这个镜头在告诉所有人:你可以砸碎我的饭碗,你也可以用城市的繁华来嘲笑我的贫穷,但老子就算是死,也要把这操蛋的命运扛在肩膀上!
直到周一维扛著那辆车,彻底走出了画面边缘,消失在晨光和车流中。
陈野依然没有喊停。
他让镜头定格在建国门那依然川流不息的车水马龙上,定格在庞大机器的运转中。
“咔。”
“过了,《十七岁的单车》,全片杀青!”
这几个字通过对讲机传到桥下,整个剧组爆发出了欢呼声。
场务们把手里的矿泉水瓶扔向半空。
周一维听到杀青,肩膀一松,沉重的废铁砸落在了马路牙子上。他顺著栏杆滑坐在地上,仰起头看著头顶上灰濛濛的天空,无声地笑了起来。
笑著笑著,眼眶就红了。
这一个多月,他算是把这辈子的苦都吃了,但他心里很痛快,自己留下了一个绝对能在这行里立住脚的角色。

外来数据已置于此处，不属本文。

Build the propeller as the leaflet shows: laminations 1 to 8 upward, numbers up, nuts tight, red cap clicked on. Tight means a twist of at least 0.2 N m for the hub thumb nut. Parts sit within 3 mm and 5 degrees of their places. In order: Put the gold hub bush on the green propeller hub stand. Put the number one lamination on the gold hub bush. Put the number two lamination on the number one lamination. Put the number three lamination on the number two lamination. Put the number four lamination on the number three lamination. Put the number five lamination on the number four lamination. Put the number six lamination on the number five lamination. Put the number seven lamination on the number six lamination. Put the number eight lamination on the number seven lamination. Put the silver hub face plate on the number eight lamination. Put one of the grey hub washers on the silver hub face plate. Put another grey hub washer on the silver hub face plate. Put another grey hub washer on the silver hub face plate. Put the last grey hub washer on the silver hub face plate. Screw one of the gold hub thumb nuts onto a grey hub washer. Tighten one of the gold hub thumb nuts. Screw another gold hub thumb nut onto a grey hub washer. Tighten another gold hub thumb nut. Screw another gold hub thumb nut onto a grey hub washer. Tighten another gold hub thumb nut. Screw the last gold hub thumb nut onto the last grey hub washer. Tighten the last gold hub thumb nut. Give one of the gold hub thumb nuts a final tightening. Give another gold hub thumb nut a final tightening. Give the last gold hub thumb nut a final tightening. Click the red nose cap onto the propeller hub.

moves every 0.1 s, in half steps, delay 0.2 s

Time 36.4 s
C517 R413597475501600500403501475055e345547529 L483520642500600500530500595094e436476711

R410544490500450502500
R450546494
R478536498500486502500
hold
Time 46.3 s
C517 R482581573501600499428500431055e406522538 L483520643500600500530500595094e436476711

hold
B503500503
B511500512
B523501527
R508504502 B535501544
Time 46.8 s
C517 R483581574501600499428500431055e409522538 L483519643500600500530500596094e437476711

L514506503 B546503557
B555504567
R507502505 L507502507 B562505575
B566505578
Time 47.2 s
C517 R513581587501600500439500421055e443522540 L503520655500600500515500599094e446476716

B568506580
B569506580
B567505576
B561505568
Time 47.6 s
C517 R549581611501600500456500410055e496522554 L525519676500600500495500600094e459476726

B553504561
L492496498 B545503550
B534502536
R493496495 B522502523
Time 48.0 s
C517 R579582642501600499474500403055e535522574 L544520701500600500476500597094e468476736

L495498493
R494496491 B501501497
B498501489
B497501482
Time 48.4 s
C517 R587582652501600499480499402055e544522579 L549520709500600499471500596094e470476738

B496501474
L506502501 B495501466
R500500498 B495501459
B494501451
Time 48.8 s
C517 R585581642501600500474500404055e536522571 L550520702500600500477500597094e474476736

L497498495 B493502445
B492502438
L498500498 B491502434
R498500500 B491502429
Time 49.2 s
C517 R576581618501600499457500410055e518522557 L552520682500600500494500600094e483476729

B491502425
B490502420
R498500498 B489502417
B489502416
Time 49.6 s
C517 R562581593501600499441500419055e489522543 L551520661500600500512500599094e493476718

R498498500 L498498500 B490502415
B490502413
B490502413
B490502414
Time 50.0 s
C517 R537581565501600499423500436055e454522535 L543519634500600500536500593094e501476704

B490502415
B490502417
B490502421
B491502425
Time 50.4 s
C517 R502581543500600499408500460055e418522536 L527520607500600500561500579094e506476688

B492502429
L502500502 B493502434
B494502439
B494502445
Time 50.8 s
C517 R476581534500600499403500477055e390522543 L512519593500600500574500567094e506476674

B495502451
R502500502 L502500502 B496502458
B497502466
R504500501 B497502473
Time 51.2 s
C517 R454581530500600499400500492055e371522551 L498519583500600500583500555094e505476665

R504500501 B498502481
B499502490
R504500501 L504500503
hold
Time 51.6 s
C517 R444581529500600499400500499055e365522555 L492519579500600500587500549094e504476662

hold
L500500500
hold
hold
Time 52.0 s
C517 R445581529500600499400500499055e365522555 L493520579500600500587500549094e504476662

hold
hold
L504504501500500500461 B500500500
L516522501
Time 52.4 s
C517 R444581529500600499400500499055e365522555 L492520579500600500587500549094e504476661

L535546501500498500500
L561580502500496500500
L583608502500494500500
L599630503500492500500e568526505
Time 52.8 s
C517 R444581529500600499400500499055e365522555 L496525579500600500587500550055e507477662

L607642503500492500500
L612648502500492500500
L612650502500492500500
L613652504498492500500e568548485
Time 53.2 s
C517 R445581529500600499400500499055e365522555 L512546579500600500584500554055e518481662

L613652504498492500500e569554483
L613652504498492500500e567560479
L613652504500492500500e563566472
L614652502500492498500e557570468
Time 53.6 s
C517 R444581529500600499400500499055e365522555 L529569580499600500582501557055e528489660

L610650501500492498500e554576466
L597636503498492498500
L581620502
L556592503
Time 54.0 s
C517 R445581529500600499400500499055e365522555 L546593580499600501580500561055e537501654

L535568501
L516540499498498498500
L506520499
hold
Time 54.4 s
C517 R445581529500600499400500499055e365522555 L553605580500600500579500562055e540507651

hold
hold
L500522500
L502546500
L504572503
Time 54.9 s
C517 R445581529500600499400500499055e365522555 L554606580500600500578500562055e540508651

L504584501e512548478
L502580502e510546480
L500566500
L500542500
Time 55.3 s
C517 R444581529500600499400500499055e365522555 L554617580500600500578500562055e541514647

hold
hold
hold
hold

陈野从天桥上走下来,手里拿著几个厚厚的红纸包,这是圈里的规矩,拍了见血的戏,或者是吃了大苦头的戏,导演得给演员发红包。
他走到周一维面前,把最厚的红包塞进口袋里。
“辛苦了。去把衣服换了,洗个澡。”陈野看著坐在地上的周一维,语气温和:“可以把小贵的皮脱下来了,做回你的北电高材生。”
周一维拿著红包站起身,衝著陈野深深地鞠了一躬。
。。。。。。
晚上七点,前门大街全聚德烤鸭店。
剧组包了二楼的一个大包间。连日来的疲惫和压抑,在这个飘著烤鸭香气的地方,被彻底释放了出来。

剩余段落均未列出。